Uma das mais emblemáticas obras do arquitecto Cottinelli Telmo, a antiga Estação Fluvial de Sul e Sueste, está ao abandono, mesmo em frente ao Ministério das Finanças, ao lado do Terreiro do Paço. Chegou a haver projecto de recuperação adjudicado e dinheiro para realizar a obra, cuja interrupção custou mais de 900 mil euros ao erário público. Mas, agora, ninguém parece estar interessado no seu destino. Que, se nada for feito, pode ser a ruína.

A antiga Estação Fluvial de Sul e Sueste, um edifício emblemático da arquitectura modernista e uma das obras de Cottinelli Telmo, a quem este ano foi dedicada uma exposição no Padrão dos Descobrimentos, é “uma pedra no sapato” para todos os responsáveis pelo património da cidade de Lisboa. Quem o afirma é a arquitecta Ana Costa, neta de Cottinelli Telmo e a quem foi pedido um projecto de reabilitação nunca concretizado.

Classificada monumento de interesse público em 2012, num momento em que estava já votada ao abandono, a estação fluvial onde antigamente se apanhavam os barcos para o Barreiro, rumo ao Sul, permanece sem utilização, há vários anos. Está cada vez mais degradada, apesar de se situar na zona nobre de Lisboa, mesmo em frente ao Ministério das Finanças e bem perto da Ribeira das Naus, com a qual contrasta, após a requalificação promovida pela autarquia lisboeta.

As fachadas da antiga estação foram recentemente pintadas de branco, mas os sinais de degradação continuam à vista, seja nas platibandas apodrecidas, seja nos vidros partidos que deixam ver partes do interior, com andaimes montados e agora despojado das decorações de outrora – entre elas, os azulejos polícromos que revestiam as suas paredes.

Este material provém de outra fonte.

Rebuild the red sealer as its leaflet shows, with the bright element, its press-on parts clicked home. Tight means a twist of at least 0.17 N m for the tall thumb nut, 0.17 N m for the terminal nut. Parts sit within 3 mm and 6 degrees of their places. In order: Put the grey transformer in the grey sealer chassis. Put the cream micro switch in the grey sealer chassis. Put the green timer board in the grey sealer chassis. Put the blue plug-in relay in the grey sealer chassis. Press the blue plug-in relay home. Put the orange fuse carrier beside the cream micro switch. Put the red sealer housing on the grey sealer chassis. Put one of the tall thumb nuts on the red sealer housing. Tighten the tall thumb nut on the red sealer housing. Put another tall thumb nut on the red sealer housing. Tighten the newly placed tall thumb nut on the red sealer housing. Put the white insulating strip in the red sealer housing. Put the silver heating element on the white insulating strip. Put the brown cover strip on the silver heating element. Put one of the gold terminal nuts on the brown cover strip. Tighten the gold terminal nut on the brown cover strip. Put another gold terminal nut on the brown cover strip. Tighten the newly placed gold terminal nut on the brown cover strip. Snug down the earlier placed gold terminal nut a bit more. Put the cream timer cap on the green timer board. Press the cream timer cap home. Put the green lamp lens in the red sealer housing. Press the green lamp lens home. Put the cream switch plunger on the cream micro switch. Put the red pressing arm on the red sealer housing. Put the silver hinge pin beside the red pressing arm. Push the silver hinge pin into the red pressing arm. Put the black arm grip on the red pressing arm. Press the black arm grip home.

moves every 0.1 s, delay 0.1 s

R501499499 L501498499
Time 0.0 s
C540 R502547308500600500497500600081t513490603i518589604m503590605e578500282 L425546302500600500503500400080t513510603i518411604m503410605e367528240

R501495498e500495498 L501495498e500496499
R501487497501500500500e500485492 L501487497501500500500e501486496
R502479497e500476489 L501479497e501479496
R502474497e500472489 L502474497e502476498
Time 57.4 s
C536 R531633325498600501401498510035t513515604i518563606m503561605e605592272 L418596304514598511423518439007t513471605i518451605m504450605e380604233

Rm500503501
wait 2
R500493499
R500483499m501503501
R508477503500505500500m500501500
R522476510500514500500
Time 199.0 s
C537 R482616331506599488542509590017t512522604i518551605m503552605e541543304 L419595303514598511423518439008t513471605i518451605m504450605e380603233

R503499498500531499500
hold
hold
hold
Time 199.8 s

“O que fizeram aqui foi só uma pintura, para lavar a cara e ouvi até dizer que isto era para deitar abaixo”, diz José Manuel Fernandes Vicente, um sem-abrigo de 69 anos que, há quatro meses, dorme junto aos portões da antiga estação e é, aparentemente, o único usuário deste monumento. “Se deitarem isto abaixo, lá vou ter de mudar de casa, mas ainda não deve ser para já. Isto já está assim há tanto tempo”, acrescenta o homem, com algum humor.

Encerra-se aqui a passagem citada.